The other day when I offered an explanation for why I spend so much time here transcribing other peoples’ work, usually long-forgotten genealogies and histories published a hundred years ago or so, Jasia of Creative Gene had some questions about copyright law and what we can safely post in this way. I have to be careful here: I am not giving you or anyone else legal advice. What I am about to offer is a summary of the general state of the law; how your particular situation meshes with that law I cannot say. If you have any questions about how your particular situation meshes with copyright law, go ask an attorney of your own.
Here is what the U.S. Copyright Office says on their website:
“Works Originally Created and Published or Registered before January 1, 1978
Under the law in effect before 1978, copyright was secured either on the date a work was published with a copyright notice or on the date of registration if the work was registered in unpublished form. In either case, the copyright endured for a first term of 28 years from the date it was secured. During the last (28th) year of the first term, the copyright was eligible for renewal. The Copyright Act of 1976 extended the renewal term from 28 to 47 years for copyrights that were subsisting on January 1, 1978, or for pre-1978 copyrights restored under the Uruguay Round Agreements Act (URAA), making these works eligible for a total term of protection of 75 years. Public Law 105-298, enacted on October 27, 1998, further extended the renewal term of copyrights still subsisting on that date by an additional 20 years, providing for a renewal term of 67 years and a total term of protection of 95 years.

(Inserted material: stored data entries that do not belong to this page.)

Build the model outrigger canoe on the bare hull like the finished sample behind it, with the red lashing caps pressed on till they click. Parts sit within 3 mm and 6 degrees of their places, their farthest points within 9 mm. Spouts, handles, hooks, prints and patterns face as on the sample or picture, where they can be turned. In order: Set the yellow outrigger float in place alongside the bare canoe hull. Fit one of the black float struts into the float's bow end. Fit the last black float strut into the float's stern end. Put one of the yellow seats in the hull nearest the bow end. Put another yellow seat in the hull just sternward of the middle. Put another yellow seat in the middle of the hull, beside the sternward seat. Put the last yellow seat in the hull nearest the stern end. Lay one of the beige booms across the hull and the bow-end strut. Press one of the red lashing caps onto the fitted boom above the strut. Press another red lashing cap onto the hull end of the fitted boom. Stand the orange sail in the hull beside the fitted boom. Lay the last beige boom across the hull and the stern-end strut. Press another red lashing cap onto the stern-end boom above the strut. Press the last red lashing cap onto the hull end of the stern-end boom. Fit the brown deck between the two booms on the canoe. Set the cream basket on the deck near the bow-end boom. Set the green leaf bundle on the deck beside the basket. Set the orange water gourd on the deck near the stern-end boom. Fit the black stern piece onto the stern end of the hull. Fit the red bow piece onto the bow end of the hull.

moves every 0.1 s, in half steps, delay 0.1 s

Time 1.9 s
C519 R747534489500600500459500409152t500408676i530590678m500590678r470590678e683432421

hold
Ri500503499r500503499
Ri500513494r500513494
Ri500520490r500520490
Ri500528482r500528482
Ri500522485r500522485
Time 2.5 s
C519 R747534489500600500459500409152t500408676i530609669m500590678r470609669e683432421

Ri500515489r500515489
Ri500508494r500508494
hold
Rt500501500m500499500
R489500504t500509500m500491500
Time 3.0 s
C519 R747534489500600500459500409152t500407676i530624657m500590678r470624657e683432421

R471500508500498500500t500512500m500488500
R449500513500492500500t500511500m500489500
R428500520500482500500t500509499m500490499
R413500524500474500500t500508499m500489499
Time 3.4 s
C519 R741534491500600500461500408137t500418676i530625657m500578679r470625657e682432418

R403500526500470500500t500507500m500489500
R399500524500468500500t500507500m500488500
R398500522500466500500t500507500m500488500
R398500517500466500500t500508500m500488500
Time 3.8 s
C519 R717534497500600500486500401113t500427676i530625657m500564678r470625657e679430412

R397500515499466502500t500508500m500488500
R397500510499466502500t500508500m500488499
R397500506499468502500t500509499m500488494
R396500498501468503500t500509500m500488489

Public Law 102-307, enacted on June 26, 1992, amended the 1976 Copyright Act to provide for automatic renewal of the term of copyrights secured between January 1, 1964, and December 31, 1977. Although the renewal term is automatically provided, the Copyright Office does not issue a renewal certificate for these works unless a renewal application and fee are received and registered in the Copyright Office.
Public Law 102-307 makes renewal registration optional. Thus, filing for renewal registration is no longer required to extend the original 28-year copyright term to the full 95 years. However, some benefits accrue to renewal registrations that were made during the 28th year.”
In other words, if the publication you are working from is old, it used to be that the copyright expired after 28 years. The author had the option of renewing it if he or she wanted to. In 1992, the rules changed: copyrights secured from 1964 and 1997 were automatically renewed, and the many of the original 28-year terms were automatically extended to 95 years.
So what does all this mean? Some people say that working with this kind of law is about risk management. To minimize the risk that someone gets upset with you about the use of copyrighted material, the first and foremost rule is to use proper attribution. Give the author full credit. The next layer of protection is to stick with works that are 95 years old or older. That takes you back to about 1912 at the moment. For works more recent than that, you are playing the odds a bit. There are no “copyright cops” out there: it falls to the copyright holder to protect his or her work. The odds suggest that the closer a work is to having been published pre-1912, the more obscure the work is, and the smaller your selection from that work, the less likely it is that the copyright holder will enforce the copyright. I myself have, for example, excerpted here, with full attribution, pieces from a 1922 work. If I felt inclined to excerpt something more recent, or more popularly known, or in larger chunks that a few pages, I would either not post that material, or I would, with due diligence, try to get permission from somebody in authority.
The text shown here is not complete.